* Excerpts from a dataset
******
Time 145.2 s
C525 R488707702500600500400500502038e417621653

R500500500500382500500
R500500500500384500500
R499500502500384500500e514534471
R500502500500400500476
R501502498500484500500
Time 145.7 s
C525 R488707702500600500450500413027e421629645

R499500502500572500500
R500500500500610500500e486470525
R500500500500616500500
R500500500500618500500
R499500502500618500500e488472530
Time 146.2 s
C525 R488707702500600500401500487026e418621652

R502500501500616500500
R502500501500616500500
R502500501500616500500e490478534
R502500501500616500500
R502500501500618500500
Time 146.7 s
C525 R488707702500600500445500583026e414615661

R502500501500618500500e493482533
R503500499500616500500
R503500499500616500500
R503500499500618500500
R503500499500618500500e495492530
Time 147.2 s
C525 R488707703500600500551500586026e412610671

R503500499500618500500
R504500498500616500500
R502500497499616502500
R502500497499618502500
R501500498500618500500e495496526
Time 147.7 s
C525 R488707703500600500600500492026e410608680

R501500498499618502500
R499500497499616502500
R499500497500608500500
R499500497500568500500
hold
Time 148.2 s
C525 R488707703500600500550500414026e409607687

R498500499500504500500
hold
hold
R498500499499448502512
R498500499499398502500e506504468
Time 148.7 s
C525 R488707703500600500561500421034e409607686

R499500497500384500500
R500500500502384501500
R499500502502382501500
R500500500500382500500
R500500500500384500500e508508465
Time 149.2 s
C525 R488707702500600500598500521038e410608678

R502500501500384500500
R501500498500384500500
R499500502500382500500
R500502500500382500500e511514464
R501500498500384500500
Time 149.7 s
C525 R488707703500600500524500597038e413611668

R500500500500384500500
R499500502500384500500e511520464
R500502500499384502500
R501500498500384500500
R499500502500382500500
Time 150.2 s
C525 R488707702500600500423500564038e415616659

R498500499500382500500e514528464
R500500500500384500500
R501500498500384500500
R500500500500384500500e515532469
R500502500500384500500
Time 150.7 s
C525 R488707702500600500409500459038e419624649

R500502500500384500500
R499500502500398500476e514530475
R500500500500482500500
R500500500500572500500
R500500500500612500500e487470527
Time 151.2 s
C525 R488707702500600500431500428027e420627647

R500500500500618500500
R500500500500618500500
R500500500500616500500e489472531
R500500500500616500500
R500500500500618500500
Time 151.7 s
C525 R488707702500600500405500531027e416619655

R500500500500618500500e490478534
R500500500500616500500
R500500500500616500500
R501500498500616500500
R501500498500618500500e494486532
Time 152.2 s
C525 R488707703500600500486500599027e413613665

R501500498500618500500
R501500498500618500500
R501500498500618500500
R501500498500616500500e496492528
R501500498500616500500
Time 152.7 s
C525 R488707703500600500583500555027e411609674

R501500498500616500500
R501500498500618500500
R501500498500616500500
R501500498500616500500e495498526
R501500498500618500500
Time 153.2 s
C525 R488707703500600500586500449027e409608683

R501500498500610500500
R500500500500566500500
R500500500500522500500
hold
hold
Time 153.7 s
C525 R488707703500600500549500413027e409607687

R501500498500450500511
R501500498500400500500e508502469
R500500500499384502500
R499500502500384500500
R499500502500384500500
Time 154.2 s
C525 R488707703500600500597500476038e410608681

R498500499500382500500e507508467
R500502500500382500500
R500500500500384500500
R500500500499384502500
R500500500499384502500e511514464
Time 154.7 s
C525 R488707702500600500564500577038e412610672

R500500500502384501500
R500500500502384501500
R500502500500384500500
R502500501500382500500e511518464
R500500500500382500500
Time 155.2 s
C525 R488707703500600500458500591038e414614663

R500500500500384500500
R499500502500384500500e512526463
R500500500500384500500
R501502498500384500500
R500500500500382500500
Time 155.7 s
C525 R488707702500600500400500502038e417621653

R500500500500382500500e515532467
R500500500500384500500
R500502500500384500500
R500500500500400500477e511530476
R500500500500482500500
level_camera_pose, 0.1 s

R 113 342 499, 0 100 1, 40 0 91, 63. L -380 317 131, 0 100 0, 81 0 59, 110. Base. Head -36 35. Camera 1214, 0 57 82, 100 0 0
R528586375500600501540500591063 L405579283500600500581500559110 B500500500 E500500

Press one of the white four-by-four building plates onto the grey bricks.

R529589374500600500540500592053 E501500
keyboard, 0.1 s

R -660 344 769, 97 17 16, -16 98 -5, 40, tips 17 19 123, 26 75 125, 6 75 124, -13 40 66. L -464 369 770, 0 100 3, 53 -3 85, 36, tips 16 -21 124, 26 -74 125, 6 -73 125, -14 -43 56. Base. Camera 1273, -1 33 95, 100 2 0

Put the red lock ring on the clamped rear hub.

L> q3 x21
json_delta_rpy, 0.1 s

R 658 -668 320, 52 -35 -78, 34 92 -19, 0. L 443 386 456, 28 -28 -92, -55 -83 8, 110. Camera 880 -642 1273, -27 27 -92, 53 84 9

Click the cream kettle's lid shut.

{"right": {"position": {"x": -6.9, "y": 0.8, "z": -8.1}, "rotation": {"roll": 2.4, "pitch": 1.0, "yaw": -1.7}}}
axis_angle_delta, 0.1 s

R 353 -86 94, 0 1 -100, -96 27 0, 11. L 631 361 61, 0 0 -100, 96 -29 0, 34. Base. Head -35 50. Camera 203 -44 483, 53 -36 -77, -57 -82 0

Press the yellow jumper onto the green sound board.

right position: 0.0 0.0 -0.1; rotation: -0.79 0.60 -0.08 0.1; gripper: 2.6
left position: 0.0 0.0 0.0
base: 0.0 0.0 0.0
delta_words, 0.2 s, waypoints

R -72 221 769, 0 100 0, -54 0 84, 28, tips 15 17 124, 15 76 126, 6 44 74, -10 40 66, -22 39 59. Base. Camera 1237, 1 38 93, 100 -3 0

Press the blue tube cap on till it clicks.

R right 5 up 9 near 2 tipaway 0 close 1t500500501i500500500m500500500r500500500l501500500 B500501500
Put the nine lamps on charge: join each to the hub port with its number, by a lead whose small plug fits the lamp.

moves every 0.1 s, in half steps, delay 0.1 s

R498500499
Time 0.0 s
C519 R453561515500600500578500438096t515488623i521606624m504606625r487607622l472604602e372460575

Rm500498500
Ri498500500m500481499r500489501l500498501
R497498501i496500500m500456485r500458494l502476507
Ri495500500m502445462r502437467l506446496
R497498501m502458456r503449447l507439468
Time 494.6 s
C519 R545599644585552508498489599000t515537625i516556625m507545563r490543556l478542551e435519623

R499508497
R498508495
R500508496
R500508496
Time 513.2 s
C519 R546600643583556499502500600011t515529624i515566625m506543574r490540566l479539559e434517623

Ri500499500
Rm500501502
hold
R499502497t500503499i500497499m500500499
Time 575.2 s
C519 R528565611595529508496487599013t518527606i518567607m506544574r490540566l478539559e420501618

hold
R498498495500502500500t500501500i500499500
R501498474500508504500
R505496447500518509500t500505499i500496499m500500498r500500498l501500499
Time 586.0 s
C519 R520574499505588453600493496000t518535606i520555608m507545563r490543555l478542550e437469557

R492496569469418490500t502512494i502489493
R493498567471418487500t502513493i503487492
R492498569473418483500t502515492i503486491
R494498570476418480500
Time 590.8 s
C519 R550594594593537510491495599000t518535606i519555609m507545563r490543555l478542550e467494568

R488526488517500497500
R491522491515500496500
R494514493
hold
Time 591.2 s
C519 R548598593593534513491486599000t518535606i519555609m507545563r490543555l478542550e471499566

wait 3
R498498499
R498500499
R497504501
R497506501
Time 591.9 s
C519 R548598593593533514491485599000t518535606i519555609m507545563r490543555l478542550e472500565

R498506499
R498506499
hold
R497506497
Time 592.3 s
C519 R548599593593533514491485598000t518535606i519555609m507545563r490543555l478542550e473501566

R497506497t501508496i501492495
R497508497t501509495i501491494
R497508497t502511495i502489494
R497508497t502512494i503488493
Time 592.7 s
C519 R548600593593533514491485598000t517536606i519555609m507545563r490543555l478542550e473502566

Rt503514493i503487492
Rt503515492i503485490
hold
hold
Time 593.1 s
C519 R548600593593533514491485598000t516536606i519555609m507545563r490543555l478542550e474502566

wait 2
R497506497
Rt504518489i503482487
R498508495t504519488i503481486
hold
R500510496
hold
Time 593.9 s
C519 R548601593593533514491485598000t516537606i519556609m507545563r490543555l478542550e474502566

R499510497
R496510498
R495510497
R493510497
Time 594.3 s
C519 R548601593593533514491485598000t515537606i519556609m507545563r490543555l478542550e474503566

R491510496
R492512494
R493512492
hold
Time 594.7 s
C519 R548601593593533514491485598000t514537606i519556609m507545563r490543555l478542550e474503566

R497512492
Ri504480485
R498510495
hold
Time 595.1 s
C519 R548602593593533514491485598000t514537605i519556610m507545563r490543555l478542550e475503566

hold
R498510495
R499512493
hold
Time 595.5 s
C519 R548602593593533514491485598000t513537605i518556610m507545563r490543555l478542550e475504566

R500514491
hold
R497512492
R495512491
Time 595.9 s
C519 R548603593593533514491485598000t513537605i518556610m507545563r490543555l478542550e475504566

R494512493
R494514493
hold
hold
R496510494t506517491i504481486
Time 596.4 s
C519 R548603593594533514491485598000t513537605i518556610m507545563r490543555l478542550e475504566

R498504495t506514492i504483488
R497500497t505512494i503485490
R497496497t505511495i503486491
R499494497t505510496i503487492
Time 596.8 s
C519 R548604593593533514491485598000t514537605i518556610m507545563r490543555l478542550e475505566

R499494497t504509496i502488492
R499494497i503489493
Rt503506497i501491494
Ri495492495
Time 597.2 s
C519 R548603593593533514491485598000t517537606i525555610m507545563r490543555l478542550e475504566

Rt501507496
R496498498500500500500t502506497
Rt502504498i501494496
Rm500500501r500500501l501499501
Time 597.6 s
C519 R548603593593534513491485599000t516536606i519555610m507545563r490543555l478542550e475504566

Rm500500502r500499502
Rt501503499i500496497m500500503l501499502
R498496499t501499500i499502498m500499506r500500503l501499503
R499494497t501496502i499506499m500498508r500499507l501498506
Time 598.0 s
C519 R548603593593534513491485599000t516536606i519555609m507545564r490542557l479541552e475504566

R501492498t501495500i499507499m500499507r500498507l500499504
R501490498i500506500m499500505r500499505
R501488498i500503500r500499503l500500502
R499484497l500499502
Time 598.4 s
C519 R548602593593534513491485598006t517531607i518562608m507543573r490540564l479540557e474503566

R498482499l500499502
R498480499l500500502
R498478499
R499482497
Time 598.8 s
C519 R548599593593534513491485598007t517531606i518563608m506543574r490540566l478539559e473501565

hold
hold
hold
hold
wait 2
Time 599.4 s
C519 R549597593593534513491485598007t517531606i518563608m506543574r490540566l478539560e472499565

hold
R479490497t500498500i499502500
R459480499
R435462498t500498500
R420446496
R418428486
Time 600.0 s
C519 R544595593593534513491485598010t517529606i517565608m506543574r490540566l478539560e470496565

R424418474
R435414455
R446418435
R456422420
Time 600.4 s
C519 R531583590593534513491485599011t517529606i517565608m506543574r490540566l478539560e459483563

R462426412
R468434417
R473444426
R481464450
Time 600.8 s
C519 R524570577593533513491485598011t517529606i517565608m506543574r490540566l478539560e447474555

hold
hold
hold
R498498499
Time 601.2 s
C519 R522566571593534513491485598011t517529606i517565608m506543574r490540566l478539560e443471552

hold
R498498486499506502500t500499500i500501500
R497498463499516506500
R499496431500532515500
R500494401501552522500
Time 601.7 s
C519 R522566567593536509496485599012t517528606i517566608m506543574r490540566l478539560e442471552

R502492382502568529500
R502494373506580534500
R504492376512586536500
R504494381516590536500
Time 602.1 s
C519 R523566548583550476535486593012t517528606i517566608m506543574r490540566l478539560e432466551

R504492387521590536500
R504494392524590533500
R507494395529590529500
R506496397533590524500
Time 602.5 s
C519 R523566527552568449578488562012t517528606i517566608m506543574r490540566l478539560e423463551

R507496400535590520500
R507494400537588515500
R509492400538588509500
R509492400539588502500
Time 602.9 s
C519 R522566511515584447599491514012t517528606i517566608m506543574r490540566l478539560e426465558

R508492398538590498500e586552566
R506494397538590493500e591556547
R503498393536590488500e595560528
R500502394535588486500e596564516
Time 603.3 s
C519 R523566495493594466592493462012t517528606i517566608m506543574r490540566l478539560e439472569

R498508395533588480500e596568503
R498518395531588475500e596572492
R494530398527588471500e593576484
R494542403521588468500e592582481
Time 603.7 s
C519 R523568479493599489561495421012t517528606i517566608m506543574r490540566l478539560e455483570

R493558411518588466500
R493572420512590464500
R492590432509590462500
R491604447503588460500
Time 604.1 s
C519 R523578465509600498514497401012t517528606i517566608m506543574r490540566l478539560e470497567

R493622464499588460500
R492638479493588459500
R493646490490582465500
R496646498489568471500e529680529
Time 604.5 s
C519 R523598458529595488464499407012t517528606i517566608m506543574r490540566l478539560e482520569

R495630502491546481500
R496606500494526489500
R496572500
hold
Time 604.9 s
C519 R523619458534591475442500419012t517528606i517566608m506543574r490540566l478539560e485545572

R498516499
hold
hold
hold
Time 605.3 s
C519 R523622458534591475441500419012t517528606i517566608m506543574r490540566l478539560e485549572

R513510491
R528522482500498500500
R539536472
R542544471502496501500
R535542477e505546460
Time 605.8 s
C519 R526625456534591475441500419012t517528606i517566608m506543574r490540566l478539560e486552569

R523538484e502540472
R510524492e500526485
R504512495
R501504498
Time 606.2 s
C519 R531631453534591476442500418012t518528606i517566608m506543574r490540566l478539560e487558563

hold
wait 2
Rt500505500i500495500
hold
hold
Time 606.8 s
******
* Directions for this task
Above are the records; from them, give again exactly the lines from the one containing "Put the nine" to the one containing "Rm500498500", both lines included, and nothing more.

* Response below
Put the nine lamps on charge: join each to the hub port with its number, by a lead whose small plug fits the lamp.

moves every 0.1 s, in half steps, delay 0.1 s

R498500499
Time 0.0 s
C519 R453561515500600500578500438096t515488623i521606624m504606625r487607622l472604602e372460575

Rm500498500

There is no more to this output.